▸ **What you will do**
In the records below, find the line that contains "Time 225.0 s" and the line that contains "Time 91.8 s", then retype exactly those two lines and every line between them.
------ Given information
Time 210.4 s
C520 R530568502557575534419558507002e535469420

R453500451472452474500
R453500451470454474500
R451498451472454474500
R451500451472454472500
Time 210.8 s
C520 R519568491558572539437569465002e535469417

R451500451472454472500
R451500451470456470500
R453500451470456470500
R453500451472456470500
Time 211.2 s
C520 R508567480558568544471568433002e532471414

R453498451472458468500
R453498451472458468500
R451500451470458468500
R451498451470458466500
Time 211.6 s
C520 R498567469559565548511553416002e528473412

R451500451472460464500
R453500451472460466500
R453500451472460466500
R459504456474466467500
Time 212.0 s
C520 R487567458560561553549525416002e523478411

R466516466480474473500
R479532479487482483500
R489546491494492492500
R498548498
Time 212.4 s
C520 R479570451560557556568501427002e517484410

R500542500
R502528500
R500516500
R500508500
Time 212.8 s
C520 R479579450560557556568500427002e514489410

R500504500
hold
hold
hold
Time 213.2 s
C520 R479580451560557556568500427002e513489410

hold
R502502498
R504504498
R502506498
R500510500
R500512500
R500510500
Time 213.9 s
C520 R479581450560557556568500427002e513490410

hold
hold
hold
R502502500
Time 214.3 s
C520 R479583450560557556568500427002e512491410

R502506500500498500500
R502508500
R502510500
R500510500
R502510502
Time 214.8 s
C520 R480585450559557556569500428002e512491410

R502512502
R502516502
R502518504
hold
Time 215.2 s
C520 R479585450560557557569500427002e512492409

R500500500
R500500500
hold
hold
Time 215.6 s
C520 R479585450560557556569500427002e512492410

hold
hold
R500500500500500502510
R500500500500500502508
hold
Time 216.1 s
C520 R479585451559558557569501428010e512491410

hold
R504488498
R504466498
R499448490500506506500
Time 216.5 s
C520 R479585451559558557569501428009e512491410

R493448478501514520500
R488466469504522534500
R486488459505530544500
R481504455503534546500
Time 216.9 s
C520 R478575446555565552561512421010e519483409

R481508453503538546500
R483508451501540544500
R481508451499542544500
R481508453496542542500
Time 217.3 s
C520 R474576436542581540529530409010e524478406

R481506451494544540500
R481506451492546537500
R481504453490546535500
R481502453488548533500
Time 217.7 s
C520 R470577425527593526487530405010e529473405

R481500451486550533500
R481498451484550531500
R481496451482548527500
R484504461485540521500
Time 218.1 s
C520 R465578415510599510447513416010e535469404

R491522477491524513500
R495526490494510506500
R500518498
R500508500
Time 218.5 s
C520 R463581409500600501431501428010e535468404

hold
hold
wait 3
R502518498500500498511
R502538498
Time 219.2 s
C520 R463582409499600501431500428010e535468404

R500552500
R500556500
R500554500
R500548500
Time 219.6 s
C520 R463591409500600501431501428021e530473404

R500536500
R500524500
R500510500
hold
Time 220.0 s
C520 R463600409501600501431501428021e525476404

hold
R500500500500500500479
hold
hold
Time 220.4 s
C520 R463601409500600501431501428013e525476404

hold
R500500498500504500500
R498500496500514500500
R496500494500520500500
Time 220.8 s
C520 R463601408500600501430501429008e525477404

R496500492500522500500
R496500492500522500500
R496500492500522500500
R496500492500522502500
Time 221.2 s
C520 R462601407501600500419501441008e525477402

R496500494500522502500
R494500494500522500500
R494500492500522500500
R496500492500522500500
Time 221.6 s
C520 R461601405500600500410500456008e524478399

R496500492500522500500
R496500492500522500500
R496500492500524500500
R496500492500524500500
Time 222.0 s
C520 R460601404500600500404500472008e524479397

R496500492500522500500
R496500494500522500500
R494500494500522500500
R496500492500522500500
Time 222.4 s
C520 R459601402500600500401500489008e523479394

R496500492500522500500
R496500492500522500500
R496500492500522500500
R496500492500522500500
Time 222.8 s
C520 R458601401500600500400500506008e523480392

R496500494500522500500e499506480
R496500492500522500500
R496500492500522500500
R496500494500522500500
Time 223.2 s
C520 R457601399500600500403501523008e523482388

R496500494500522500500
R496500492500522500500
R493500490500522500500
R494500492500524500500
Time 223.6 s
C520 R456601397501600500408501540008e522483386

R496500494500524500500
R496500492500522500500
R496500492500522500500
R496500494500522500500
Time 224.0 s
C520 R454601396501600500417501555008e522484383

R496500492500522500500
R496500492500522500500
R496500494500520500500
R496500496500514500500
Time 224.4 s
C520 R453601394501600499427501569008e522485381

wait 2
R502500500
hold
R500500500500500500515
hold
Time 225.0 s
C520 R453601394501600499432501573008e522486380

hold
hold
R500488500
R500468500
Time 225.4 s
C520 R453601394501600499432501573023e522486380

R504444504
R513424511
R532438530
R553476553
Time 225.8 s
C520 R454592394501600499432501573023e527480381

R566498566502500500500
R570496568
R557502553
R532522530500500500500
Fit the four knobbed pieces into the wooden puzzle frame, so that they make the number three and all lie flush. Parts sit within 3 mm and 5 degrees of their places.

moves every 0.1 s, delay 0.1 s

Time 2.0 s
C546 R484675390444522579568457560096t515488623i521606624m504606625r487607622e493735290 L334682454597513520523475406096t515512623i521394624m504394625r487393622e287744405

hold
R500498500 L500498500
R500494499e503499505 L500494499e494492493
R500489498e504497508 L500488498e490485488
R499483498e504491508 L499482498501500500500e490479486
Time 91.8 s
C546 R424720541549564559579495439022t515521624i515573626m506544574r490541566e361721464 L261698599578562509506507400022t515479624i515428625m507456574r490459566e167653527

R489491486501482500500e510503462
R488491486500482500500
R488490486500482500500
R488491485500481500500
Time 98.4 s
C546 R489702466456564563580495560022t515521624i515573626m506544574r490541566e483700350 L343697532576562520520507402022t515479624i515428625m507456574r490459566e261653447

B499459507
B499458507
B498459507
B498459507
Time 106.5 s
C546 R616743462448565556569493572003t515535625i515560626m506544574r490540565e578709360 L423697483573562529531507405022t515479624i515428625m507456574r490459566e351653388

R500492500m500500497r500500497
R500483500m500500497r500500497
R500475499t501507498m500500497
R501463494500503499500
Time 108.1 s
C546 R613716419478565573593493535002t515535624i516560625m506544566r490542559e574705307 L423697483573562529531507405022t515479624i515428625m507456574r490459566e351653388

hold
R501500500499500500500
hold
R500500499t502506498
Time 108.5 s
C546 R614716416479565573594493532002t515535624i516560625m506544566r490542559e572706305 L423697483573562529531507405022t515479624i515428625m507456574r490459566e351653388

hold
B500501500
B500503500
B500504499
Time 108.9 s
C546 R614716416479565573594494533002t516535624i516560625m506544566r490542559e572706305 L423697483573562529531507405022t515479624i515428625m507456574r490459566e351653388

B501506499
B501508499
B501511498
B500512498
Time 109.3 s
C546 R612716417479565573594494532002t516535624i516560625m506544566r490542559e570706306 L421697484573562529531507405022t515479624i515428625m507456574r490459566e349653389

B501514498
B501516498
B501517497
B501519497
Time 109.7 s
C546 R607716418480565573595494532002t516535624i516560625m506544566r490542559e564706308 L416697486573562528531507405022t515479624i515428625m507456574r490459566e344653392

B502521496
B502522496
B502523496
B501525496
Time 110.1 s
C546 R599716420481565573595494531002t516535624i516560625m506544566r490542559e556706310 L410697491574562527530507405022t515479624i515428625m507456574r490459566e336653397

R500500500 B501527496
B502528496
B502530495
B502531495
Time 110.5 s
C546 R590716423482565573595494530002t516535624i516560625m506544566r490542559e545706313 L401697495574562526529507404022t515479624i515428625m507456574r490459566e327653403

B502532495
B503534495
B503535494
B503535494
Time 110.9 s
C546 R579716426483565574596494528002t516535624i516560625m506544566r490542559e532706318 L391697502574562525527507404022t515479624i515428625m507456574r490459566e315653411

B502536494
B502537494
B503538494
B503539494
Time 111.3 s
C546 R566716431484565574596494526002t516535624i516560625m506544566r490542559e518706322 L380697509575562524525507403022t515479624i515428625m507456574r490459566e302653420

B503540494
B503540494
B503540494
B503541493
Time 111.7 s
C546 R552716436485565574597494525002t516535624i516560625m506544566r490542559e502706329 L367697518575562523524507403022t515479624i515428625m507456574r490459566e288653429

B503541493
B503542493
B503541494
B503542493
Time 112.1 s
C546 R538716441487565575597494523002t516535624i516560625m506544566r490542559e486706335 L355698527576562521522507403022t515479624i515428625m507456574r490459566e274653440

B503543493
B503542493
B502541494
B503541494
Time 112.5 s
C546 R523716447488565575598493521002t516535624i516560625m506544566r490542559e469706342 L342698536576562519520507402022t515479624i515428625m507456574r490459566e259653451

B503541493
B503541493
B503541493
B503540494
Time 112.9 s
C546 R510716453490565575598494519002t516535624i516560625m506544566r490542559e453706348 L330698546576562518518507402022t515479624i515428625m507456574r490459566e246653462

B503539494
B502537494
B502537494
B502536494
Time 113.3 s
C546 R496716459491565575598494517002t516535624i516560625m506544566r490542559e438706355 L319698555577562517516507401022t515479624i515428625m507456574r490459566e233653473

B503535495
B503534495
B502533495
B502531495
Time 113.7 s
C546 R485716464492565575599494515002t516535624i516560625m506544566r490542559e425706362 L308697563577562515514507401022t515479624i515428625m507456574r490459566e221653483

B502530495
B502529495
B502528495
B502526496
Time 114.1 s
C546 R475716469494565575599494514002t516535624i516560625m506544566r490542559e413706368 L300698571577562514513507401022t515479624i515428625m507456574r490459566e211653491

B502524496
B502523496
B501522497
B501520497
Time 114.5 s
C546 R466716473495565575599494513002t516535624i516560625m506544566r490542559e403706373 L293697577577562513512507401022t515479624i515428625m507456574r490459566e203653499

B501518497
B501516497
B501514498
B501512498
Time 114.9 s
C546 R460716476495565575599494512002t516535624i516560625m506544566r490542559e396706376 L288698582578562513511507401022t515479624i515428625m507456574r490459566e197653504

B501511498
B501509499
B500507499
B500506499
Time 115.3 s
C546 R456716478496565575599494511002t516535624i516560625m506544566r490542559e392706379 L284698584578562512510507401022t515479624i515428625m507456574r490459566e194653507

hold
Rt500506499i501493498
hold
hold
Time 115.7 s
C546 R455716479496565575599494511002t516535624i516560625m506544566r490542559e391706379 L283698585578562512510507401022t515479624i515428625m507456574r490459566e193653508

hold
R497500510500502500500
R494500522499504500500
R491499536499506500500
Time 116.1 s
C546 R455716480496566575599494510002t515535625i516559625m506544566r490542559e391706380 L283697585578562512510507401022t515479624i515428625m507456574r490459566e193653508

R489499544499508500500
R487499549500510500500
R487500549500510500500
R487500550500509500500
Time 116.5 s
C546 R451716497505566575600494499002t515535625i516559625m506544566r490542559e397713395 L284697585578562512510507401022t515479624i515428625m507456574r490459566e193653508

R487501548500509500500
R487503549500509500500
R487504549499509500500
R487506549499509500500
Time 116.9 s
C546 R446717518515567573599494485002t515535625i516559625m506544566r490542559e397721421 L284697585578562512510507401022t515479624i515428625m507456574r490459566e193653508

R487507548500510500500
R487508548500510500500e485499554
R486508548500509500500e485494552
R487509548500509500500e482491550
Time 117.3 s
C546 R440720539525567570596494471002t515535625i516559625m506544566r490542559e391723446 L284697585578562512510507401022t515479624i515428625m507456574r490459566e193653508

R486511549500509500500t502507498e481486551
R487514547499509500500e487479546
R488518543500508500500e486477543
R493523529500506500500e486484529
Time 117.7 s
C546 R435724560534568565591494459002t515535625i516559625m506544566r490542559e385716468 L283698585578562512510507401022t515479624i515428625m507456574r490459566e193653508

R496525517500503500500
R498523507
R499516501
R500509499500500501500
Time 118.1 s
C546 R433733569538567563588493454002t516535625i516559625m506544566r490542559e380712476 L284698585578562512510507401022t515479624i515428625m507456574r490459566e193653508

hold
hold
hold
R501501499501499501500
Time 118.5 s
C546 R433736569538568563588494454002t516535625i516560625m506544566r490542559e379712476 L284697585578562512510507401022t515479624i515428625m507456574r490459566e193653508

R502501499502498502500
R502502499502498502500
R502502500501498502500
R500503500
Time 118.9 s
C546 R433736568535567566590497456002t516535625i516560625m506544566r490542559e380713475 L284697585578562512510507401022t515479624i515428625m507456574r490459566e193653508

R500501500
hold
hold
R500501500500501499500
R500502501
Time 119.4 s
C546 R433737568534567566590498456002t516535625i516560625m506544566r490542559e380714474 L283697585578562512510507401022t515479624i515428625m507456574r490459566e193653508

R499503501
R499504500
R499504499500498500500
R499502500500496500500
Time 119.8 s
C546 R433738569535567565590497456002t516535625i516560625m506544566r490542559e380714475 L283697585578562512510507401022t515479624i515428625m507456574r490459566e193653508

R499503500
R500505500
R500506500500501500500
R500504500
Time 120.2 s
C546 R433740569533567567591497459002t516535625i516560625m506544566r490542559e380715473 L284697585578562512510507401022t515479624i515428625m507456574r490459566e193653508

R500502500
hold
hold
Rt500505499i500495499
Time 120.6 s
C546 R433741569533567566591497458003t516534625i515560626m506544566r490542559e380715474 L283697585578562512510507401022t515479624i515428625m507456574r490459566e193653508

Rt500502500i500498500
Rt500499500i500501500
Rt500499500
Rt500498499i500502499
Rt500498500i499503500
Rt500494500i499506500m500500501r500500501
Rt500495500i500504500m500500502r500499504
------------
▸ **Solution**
Time 225.0 s
C520 R453601394501600499432501573008e522486380

hold
hold
R500488500
R500468500
Time 225.4 s
C520 R453601394501600499432501573023e522486380

R504444504
R513424511
R532438530
R553476553
Time 225.8 s
C520 R454592394501600499432501573023e527480381

R566498566502500500500
R570496568
R557502553
R532522530500500500500
Fit the four knobbed pieces into the wooden puzzle frame, so that they make the number three and all lie flush. Parts sit within 3 mm and 5 degrees of their places.

moves every 0.1 s, delay 0.1 s

Time 2.0 s
C546 R484675390444522579568457560096t515488623i521606624m504606625r487607622e493735290 L334682454597513520523475406096t515512623i521394624m504394625r487393622e287744405

hold
R500498500 L500498500
R500494499e503499505 L500494499e494492493
R500489498e504497508 L500488498e490485488
R499483498e504491508 L499482498501500500500e490479486
Time 91.8 s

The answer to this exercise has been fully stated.